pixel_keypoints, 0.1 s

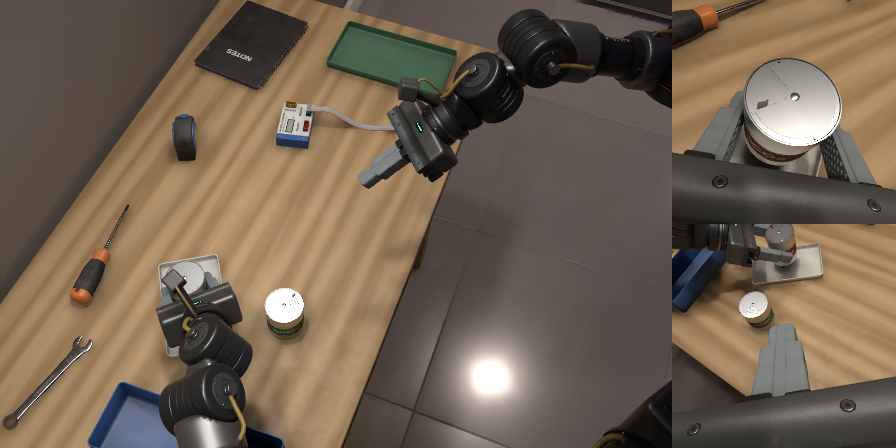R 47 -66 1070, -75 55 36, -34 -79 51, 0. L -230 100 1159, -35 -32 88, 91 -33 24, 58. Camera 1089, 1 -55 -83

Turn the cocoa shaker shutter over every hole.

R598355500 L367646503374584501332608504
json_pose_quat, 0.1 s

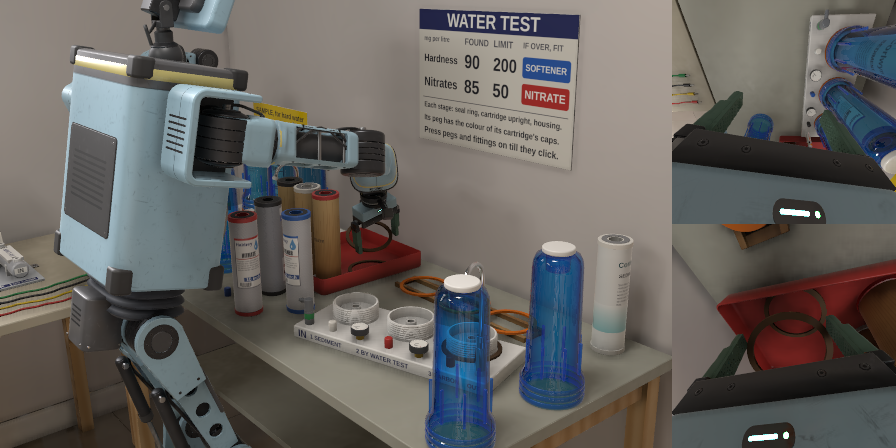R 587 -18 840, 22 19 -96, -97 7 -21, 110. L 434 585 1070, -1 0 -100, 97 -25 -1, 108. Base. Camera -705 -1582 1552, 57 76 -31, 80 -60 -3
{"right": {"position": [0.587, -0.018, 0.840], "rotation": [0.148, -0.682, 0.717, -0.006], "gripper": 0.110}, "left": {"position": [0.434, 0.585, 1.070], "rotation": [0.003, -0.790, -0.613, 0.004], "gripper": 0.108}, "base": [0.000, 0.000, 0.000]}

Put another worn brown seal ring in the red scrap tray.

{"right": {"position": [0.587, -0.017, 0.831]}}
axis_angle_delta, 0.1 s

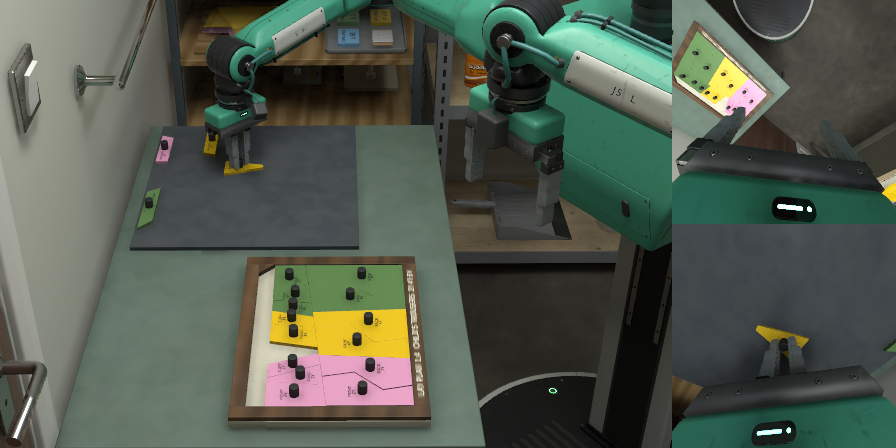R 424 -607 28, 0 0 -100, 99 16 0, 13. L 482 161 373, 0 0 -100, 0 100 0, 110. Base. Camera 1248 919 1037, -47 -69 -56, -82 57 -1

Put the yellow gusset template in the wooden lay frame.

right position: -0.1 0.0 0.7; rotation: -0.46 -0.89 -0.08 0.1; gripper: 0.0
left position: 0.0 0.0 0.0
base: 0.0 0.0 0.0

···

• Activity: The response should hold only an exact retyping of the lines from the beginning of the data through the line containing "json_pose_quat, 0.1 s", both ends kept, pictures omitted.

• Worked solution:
pixel_keypoints, 0.1 s

R 47 -66 1070, -75 55 36, -34 -79 51, 0. L -230 100 1159, -35 -32 88, 91 -33 24, 58. Camera 1089, 1 -55 -83

Turn the cocoa shaker shutter over every hole.

R598355500 L367646503374584501332608504
json_pose_quat, 0.1 s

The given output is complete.